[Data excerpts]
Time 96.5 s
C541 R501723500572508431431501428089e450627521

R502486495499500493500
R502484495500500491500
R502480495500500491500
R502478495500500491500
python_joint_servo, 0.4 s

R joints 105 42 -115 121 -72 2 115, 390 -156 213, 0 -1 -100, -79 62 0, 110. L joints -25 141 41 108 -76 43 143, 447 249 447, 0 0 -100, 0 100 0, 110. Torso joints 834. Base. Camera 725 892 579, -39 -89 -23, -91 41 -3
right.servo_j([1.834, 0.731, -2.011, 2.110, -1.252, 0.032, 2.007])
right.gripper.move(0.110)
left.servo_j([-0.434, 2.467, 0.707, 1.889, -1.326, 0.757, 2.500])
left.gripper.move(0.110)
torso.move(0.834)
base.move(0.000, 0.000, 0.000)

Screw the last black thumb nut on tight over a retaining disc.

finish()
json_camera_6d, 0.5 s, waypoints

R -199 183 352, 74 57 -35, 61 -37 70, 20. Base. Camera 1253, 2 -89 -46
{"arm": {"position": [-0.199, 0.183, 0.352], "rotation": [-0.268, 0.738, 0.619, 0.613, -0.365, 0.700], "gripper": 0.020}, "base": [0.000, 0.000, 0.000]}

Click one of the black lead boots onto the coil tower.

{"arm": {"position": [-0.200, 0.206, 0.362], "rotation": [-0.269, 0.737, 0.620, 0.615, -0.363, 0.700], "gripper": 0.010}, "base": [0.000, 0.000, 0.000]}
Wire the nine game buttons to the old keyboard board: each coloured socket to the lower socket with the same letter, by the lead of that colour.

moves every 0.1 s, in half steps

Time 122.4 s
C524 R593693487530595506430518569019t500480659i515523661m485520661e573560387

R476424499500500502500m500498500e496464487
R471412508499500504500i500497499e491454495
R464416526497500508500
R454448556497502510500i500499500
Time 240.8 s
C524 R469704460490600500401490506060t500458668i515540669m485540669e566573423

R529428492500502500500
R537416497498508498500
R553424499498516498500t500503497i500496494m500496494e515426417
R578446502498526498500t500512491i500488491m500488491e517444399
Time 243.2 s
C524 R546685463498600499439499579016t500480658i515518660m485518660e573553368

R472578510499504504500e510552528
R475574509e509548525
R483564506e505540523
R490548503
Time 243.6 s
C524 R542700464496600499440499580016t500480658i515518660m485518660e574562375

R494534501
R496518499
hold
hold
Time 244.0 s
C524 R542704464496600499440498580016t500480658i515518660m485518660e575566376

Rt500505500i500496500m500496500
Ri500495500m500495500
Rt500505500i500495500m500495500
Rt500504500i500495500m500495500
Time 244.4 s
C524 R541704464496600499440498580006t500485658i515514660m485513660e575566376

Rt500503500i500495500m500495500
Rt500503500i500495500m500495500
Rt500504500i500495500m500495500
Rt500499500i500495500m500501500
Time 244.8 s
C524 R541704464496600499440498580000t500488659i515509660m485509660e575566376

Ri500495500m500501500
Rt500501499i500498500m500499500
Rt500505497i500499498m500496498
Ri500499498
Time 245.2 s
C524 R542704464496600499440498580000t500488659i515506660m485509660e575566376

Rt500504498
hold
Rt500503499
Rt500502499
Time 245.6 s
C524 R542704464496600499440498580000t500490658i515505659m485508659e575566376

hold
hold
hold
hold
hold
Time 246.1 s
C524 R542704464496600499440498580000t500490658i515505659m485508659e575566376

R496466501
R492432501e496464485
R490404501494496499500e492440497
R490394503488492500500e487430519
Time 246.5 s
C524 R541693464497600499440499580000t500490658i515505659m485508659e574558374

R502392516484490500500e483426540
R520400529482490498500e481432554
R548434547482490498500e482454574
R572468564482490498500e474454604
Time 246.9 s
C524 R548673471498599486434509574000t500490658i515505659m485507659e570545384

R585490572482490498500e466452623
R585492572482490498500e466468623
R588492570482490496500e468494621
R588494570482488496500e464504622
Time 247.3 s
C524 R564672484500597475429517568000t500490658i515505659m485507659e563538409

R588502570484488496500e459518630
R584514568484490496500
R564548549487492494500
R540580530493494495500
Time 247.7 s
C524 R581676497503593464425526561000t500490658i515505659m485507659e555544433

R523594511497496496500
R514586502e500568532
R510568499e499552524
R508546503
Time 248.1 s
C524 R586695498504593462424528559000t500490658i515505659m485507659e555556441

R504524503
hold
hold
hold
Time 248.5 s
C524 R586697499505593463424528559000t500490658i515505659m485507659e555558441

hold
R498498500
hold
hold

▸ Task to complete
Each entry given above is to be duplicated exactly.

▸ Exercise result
Time 96.5 s
C541 R501723500572508431431501428089e450627521

R502486495499500493500
R502484495500500491500
R502480495500500491500
R502478495500500491500
python_joint_servo, 0.4 s

R joints 105 42 -115 121 -72 2 115, 390 -156 213, 0 -1 -100, -79 62 0, 110. L joints -25 141 41 108 -76 43 143, 447 249 447, 0 0 -100, 0 100 0, 110. Torso joints 834. Base. Camera 725 892 579, -39 -89 -23, -91 41 -3
right.servo_j([1.834, 0.731, -2.011, 2.110, -1.252, 0.032, 2.007])
right.gripper.move(0.110)
left.servo_j([-0.434, 2.467, 0.707, 1.889, -1.326, 0.757, 2.500])
left.gripper.move(0.110)
torso.move(0.834)
base.move(0.000, 0.000, 0.000)

Screw the last black thumb nut on tight over a retaining disc.

finish()
json_camera_6d, 0.5 s, waypoints

R -199 183 352, 74 57 -35, 61 -37 70, 20. Base. Camera 1253, 2 -89 -46
{"arm": {"position": [-0.199, 0.183, 0.352], "rotation": [-0.268, 0.738, 0.619, 0.613, -0.365, 0.700], "gripper": 0.020}, "base": [0.000, 0.000, 0.000]}

Click one of the black lead boots onto the coil tower.

{"arm": {"position": [-0.200, 0.206, 0.362], "rotation": [-0.269, 0.737, 0.620, 0.615, -0.363, 0.700], "gripper": 0.010}, "base": [0.000, 0.000, 0.000]}
Wire the nine game buttons to the old keyboard board: each coloured socket to the lower socket with the same letter, by the lead of that colour.

moves every 0.1 s, in half steps

Time 122.4 s
C524 R593693487530595506430518569019t500480659i515523661m485520661e573560387

R476424499500500502500m500498500e496464487
R471412508499500504500i500497499e491454495
R464416526497500508500
R454448556497502510500i500499500
Time 240.8 s
C524 R469704460490600500401490506060t500458668i515540669m485540669e566573423

R529428492500502500500
R537416497498508498500
R553424499498516498500t500503497i500496494m500496494e515426417
R578446502498526498500t500512491i500488491m500488491e517444399
Time 243.2 s
C524 R546685463498600499439499579016t500480658i515518660m485518660e573553368

R472578510499504504500e510552528
R475574509e509548525
R483564506e505540523
R490548503
Time 243.6 s
C524 R542700464496600499440499580016t500480658i515518660m485518660e574562375

R494534501
R496518499
hold
hold
Time 244.0 s
C524 R542704464496600499440498580016t500480658i515518660m485518660e575566376

Rt500505500i500496500m500496500
Ri500495500m500495500
Rt500505500i500495500m500495500
Rt500504500i500495500m500495500
Time 244.4 s
C524 R541704464496600499440498580006t500485658i515514660m485513660e575566376

Rt500503500i500495500m500495500
Rt500503500i500495500m500495500
Rt500504500i500495500m500495500
Rt500499500i500495500m500501500
Time 244.8 s
C524 R541704464496600499440498580000t500488659i515509660m485509660e575566376

Ri500495500m500501500
Rt500501499i500498500m500499500
Rt500505497i500499498m500496498
Ri500499498
Time 245.2 s
C524 R542704464496600499440498580000t500488659i515506660m485509660e575566376

Rt500504498
hold
Rt500503499
Rt500502499
Time 245.6 s
C524 R542704464496600499440498580000t500490658i515505659m485508659e575566376

hold
hold
hold
hold
hold
Time 246.1 s
C524 R542704464496600499440498580000t500490658i515505659m485508659e575566376

R496466501
R492432501e496464485
R490404501494496499500e492440497
R490394503488492500500e487430519
Time 246.5 s
C524 R541693464497600499440499580000t500490658i515505659m485508659e574558374

R502392516484490500500e483426540
R520400529482490498500e481432554
R548434547482490498500e482454574
R572468564482490498500e474454604
Time 246.9 s
C524 R548673471498599486434509574000t500490658i515505659m485507659e570545384

R585490572482490498500e466452623
R585492572482490498500e466468623
R588492570482490496500e468494621
R588494570482488496500e464504622
Time 247.3 s
C524 R564672484500597475429517568000t500490658i515505659m485507659e563538409

R588502570484488496500e459518630
R584514568484490496500
R564548549487492494500
R540580530493494495500
Time 247.7 s
C524 R581676497503593464425526561000t500490658i515505659m485507659e555544433

R523594511497496496500
R514586502e500568532
R510568499e499552524
R508546503
Time 248.1 s
C524 R586695498504593462424528559000t500490658i515505659m485507659e555556441

R504524503
hold
hold
hold
Time 248.5 s
C524 R586697499505593463424528559000t500490658i515505659m485507659e555558441

hold
R498498500
hold
hold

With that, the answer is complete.